Tuesday’s data came on the heels of a disappointing read on existing home sales, which dropped 6.6% last month (figure below), to a six-month nadir.
The demand story really hasn’t changed all that much, something NAR chief economist Lawrence Yun was keen to emphasize earlier this week. “Even with the decline in sales, days on the market is swift [and] prices are rising strongly,” he said. “Demand isn’t disappearing from the marketplace… it really is a lack of supply.”
Mortgage rates have risen fairly sharply, albeit from record low levels (figure below). According to Bloomberg Economics, the 30-year mortgage rate would need to eclipse 4%, before affordability concerns would dent momentum in 2021.

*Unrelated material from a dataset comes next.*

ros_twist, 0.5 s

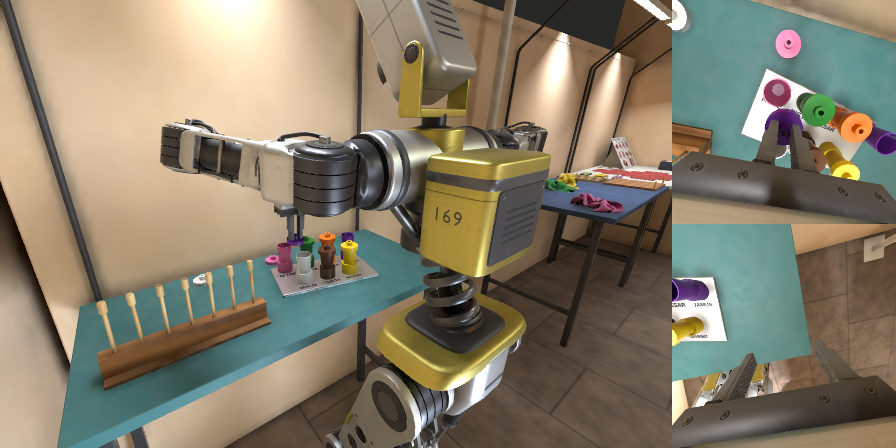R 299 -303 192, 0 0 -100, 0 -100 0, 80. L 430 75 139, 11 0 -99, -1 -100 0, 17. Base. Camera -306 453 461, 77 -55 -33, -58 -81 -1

One potential problem is that mortgage rates are rising just as prices are soaring and the spring selling season looms. More simply: The equation is becoming more economically challenging for would-be buyers.
“Winter storms and generally cold conditions deterred buyers” in February, but “sales are likely to bounce back in March,” ING said, before cautioning that “rising mortgage rates and a dearth of supply are a constraint over the longer term [while] surging house prices could create a major headache for the Fed.”
February’s new home sales data showed the median new home price rose 5.3% (YoY) to $349,400. The average selling price was $416,000.
Months’ supply in February was 4.8.
That was up from 3.8 in January. The monthly rise was tied for the second-largest MoM jump in more than a decade.
“Demand isn’t disappearing from the marketplace… it really is a lack of supply,” quoth the King of the Realtor-Economists as the months-of-supply graph ticked upward on the screen behind him.
I suppose both things are possible, of course, if urban dwellers are creating a glut of condo and apt listings as they go searching for the perfect suburban McMansion. NAR doesn’t break down months-of-supply by segment, so I may never know.